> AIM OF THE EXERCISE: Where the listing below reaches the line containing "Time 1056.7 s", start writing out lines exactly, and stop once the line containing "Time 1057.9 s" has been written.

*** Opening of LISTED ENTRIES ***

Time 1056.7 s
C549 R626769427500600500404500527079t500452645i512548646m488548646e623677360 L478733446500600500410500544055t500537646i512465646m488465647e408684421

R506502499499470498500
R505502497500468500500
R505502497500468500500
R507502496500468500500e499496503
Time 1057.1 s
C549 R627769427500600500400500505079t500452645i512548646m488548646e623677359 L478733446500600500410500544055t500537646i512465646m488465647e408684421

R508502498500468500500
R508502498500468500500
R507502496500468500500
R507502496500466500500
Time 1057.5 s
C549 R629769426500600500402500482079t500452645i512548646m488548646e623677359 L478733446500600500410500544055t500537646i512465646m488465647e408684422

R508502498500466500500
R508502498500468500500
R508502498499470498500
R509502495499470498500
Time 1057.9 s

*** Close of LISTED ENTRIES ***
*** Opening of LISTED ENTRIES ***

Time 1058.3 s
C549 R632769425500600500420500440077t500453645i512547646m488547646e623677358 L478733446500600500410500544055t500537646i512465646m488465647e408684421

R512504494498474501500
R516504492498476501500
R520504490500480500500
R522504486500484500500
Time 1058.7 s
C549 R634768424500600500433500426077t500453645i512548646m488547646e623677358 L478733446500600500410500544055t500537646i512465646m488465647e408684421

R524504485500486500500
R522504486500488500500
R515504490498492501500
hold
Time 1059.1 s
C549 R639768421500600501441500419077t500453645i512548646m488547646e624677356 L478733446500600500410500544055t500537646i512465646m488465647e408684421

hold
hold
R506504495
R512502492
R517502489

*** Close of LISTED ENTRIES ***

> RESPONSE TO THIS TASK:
Time 1056.7 s
C549 R626769427500600500404500527079t500452645i512548646m488548646e623677360 L478733446500600500410500544055t500537646i512465646m488465647e408684421

R506502499499470498500
R505502497500468500500
R505502497500468500500
R507502496500468500500e499496503
Time 1057.1 s
C549 R627769427500600500400500505079t500452645i512548646m488548646e623677359 L478733446500600500410500544055t500537646i512465646m488465647e408684421

R508502498500468500500
R508502498500468500500
R507502496500468500500
R507502496500466500500
Time 1057.5 s
C549 R629769426500600500402500482079t500452645i512548646m488548646e623677359 L478733446500600500410500544055t500537646i512465646m488465647e408684422

R508502498500466500500
R508502498500468500500
R508502498499470498500
R509502495499470498500
Time 1057.9 s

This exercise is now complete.